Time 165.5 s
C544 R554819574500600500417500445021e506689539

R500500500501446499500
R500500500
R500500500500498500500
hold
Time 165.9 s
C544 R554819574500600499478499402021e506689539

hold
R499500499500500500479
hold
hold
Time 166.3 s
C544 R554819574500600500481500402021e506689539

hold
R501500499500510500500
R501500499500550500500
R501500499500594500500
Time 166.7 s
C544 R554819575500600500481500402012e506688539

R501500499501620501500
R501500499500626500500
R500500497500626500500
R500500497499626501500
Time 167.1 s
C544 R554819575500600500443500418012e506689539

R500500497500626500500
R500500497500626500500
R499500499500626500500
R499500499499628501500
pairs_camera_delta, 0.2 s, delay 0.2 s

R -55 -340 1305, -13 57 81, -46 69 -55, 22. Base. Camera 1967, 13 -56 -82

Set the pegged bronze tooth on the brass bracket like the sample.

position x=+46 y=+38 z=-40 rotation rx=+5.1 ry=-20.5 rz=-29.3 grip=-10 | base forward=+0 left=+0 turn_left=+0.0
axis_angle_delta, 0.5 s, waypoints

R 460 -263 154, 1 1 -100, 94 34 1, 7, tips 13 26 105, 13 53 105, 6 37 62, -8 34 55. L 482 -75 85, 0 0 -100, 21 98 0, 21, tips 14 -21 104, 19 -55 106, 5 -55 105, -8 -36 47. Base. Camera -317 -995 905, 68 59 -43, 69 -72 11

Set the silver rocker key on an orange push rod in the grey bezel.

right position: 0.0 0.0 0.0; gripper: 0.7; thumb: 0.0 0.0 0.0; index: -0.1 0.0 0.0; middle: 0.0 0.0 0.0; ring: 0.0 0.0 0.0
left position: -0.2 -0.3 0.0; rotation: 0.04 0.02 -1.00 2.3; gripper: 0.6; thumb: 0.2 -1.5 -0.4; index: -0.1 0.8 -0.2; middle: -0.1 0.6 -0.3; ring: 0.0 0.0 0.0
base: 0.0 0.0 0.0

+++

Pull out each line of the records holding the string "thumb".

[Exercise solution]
right position: 0.0 0.0 0.0; gripper: 0.7; thumb: 0.0 0.0 0.0; index: -0.1 0.0 0.0; middle: 0.0 0.0 0.0; ring: 0.0 0.0 0.0
left position: -0.2 -0.3 0.0; rotation: 0.04 0.02 -1.00 2.3; gripper: 0.6; thumb: 0.2 -1.5 -0.4; index: -0.1 0.8 -0.2; middle: -0.1 0.6 -0.3; ring: 0.0 0.0 0.0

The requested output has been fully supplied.